11. The non-transitory computer-readable medium of claim 9, wherein the fault detection test is a sequential probability ratio test, further comprising generating a log-likelihood ratio between likelihood of presence of bias and likelihood of the absence of bias to be the detection index.

12. The non-transitory computer-readable medium of claim 8, wherein the instructions further cause the computer to:

identify a trend regarding detection of bias in the ML tool; and

include the trend in the electronic alert.

13. The non-transitory computer-readable medium of claim 8, wherein the instructions further cause the computer to:

where bias is detected in the ML tool, determine a root cause of the bias; and

include the root cause in the electronic alert.

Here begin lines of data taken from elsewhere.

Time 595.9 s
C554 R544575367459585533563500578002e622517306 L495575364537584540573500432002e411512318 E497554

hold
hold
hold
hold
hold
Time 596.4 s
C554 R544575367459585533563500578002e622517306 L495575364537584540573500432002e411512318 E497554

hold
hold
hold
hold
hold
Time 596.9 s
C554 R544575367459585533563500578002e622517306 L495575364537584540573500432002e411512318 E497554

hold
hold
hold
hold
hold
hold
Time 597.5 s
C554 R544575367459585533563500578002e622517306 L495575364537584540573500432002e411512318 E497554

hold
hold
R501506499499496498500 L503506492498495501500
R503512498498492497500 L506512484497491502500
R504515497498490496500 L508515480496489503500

14. The non-transitory computer-readable medium of claim 8, wherein the instructions further cause the computer to, before assigning outcomes for test transactions with an ML tool that is being checked for bias, detect a change to the machine learning tool.

15. The non-transitory computer-readable medium of claim 8, wherein the test transactions that belong to the first demographic category and the test transactions that belong to the second demographic category are discrete from one another.

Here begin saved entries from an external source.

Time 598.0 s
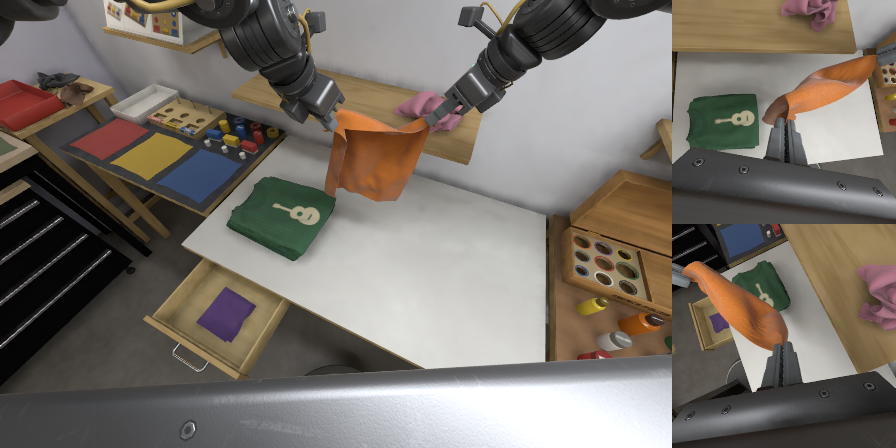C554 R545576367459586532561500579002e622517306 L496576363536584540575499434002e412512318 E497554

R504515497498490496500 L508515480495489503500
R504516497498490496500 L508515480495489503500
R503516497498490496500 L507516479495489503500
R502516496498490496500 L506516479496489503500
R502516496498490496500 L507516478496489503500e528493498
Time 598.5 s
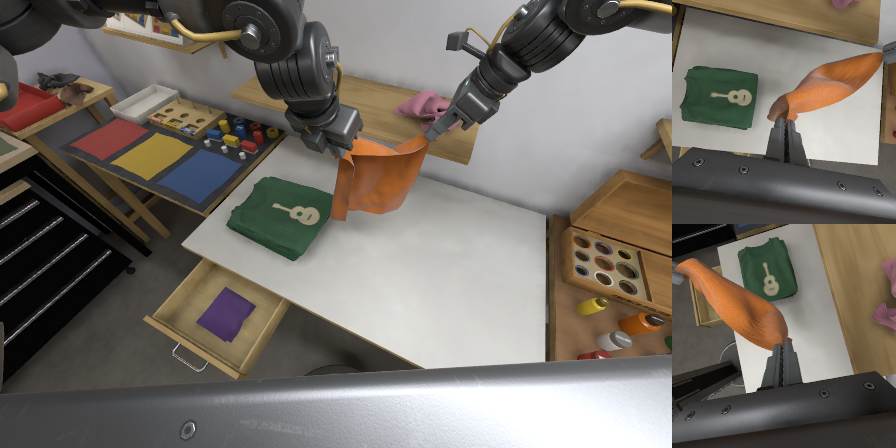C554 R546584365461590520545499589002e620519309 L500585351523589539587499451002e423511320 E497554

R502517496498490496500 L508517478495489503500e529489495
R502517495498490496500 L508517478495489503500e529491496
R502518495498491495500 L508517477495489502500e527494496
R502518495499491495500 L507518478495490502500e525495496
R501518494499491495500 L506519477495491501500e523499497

16. A computing system, comprising:

at least one processor;

at least one memory connected to the at least one processor;

one or more non-transitory computer readable media including instructions stored thereon that when executed by at least the processor cause the computing system to: use a machine learning tool to assign outcomes for transactions, wherein the machine learning tool is a target of analysis for bias; compare assigned outcomes for a test portion of the transactions that has a first demographic classification with estimated outcomes for the test portion of the transactions, wherein the estimated outcomes are generated by an ML bias detection model that is trained to produce the estimated outcomes consistent with the assigned outcomes for a reference portion of the transactions that has a second demographic classification; detect that bias is absent from the ML tool based on similarity between the assigned outcomes and the estimated outcomes for the test portion of the transactions; and generate an electronic alert that the ML tool is confirmed to be free of bias with respect to the first demographic classification.

17. The computing system of claim 16,

wherein the instructions to compare assigned outcomes further cause the computing system to execute a fault detection test on residuals between the assigned outcomes and the estimated outcomes for the test portion of the transactions to produce a detection index; and

wherein the instructions to detect that bias is absent from the ML tool further cause the computing system to determine that the detection index satisfies an acceptance threshold for the absence of bias.

18. The computing system of claim 17, wherein the instructions further cause the computing system to set the acceptance threshold for the absence of bias based on a pre-specified confidence factor.

19. The computing system of claim 16, wherein the test portion of the transactions and the reference portion of the transactions are discrete from one another.

20. The computing system of claim 16, wherein the bias detection model is a non-linear, non-parametric regression model.